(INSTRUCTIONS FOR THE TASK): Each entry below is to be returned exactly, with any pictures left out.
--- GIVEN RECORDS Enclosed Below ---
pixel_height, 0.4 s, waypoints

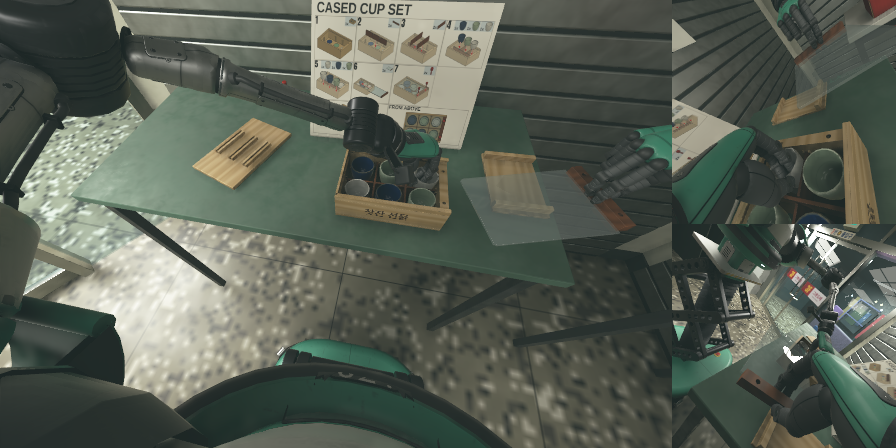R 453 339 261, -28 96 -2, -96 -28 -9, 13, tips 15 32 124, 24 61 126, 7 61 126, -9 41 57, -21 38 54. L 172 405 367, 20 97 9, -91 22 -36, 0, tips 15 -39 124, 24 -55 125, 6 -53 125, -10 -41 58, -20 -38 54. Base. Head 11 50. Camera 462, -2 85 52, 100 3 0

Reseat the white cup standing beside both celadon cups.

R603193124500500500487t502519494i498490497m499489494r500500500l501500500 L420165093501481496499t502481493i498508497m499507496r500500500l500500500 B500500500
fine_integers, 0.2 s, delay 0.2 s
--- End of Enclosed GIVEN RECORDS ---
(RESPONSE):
pixel_height, 0.4 s, waypoints

R 453 339 261, -28 96 -2, -96 -28 -9, 13, tips 15 32 124, 24 61 126, 7 61 126, -9 41 57, -21 38 54. L 172 405 367, 20 97 9, -91 22 -36, 0, tips 15 -39 124, 24 -55 125, 6 -53 125, -10 -41 58, -20 -38 54. Base. Head 11 50. Camera 462, -2 85 52, 100 3 0

Reseat the white cup standing beside both celadon cups.

R603193124500500500487t502519494i498490497m499489494r500500500l501500500 L420165093501481496499t502481493i498508497m499507496r500500500l500500500 B500500500
fine_integers, 0.2 s, delay 0.2 s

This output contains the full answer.